Radical feminists disrespect women and harm feminism

One of the greatest ironies of radical feminism is that it is both disrespectful to women and harmful to the feminist project.

Consider this comment left on my Facebook page by a radical feminist:

[H]ow does anyone, not only women, make decisions in a patriarchal society that aren’t limited by patriarchal structures? Have you developed a moral paradigm that transcends social mores without breaching them?

No, I haven’t developed such a moral paradigm but professional philosophers have and it’s very compelling.

As I explained yesterday, radical feminists insist, like the commentor above, that the patriarchy is so powerful it constrains all women’s decisions whether those women are aware of the constraints or not. This is known in philosophy as “adaptive preferences.” Although women may believe they are acting on their own preferences — such as choosing to wear makeup, shave body hair or change surname upon marriage — those preferences have been constrained by the long history of patriarchal oppression and are adaptive not genuine. Women go along to get along whether they understand that or not.

Professor Rosa Terlazzo of the University of Rochester has recently published a paper that addresses this specific issue.

Terlazzo lays out the problem:

The concept of adaptive preferences is supposed to explain how and why victims of injustice might come to endorse their own oppression, and to provide political philosophers with a tool for objecting to that oppression even when its victims do not. Critics, however, argue that using the concept of adaptive preferences further harms the victims of injustice, by denying them the respect owed to moral agents …

I strongly agree. Radical feminists’ use of the concept harms the very women who have been victims of patriarchal injustice by denying them respect and by derogating their efforts to direct the course of their own lives.

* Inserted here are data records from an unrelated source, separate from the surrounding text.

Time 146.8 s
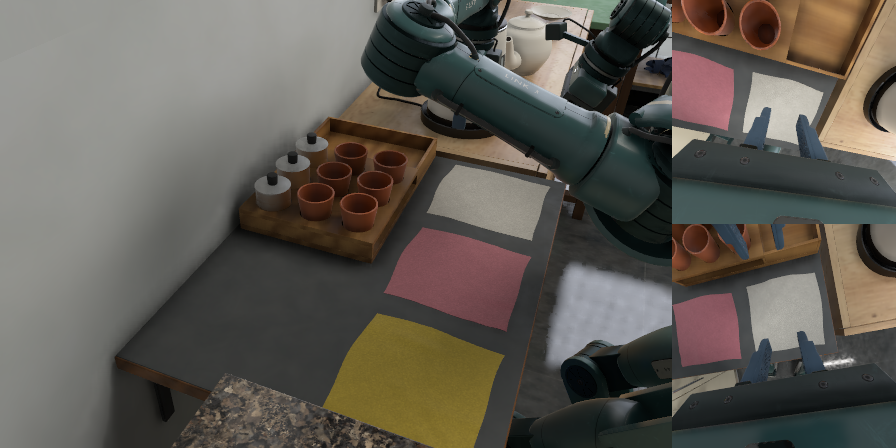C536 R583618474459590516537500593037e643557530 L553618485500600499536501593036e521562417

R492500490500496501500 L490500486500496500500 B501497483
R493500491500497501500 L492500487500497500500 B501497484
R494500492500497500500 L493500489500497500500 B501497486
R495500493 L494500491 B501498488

Terlazzo unpacks this further:

The majority of political philosophers are presumably unified in opposing the kinds of systemic conditions that marginalize and oppress some members of the political community, leaving them less able to pursue their projects, lead good lives, or expect the kind of treatment that justice demands… [But] many political philosophers hold that using the concept [of adaptive preferences] will likely lead to further and distinct kinds of marginalization and oppression of those already harmed by unjust systems …

How?

[A] judgment that a person has an adaptive preference will of course be a judgment that her autonomy is in some way compromised. And as we know, the possession of autonomy is often taken to play an important role in granting recognition of persons’ moral equality… They are not a moral agent to the same degree that others are; their judgment cannot be taken as seriously as that of others; they do not direct the course of their own life in the way that others do…

Being viewed in this way is fundamentally disrespectful to individual women and the harm is compounded when entire groups of women — women who wear makeup, shave body hair, change their surname on marriage for example — are characterized this way.

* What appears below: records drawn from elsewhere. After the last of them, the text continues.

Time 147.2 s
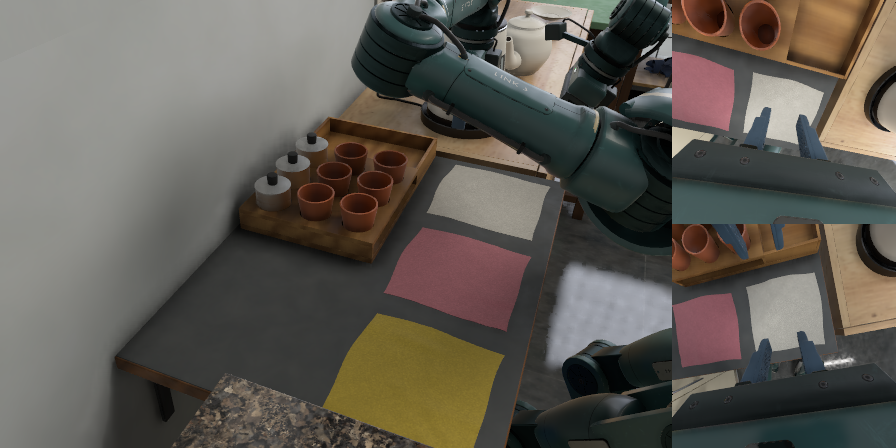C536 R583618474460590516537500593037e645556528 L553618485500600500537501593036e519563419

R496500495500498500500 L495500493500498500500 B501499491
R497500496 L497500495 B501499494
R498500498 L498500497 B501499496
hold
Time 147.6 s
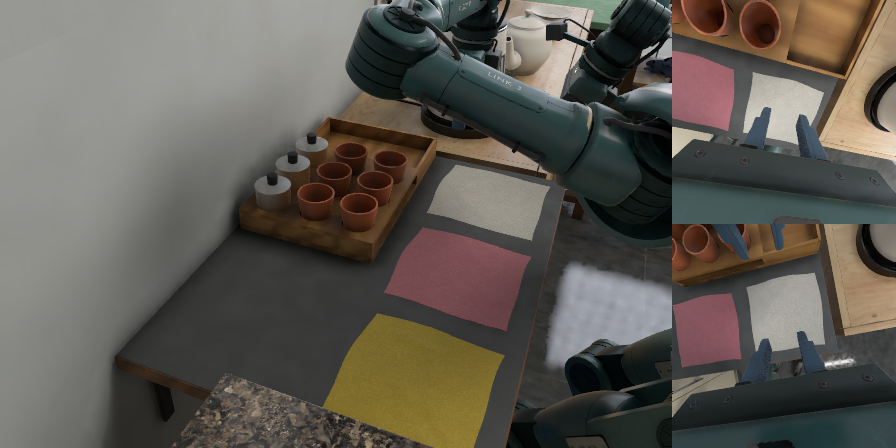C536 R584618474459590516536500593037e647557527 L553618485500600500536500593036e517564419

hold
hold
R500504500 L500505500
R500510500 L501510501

That’s bad enough but there’s an additional factor that renders such judgments both morally suspect and deeply enraging to the women thus characterized. Almost by definition such judgments are rendered by elites over non-elites.

Those who … develop academic theories of adaptive preference, tend to be members of dominant groups – wealthy, white academics, policy makers, and development practitioners. When people in these groups are granted more authority about the good of marginalized people than those marginalized people themselves are granted, then we reinforce racist, sexist, and other kinds of objectionable power dynamics even as we aim to undermine structural injustice.

Terlazzo summarizes:

The concept of adaptive preferences, then, can be a tool against injustice when it allows criticism of unjust structures that are not protested by their victims. Without care, however – and especially in cases of disagreement about which lives count as good – the use of the concept can encourage … expressive judgments that harm precisely those who the concept was meant to champion.

The bottom line is this: radical feminists — who tend to be white, well off, well educated elites — should be very, very wary of denying both autonomy and respect to women who make choices different from theirs. Such judgments harm both women and feminism.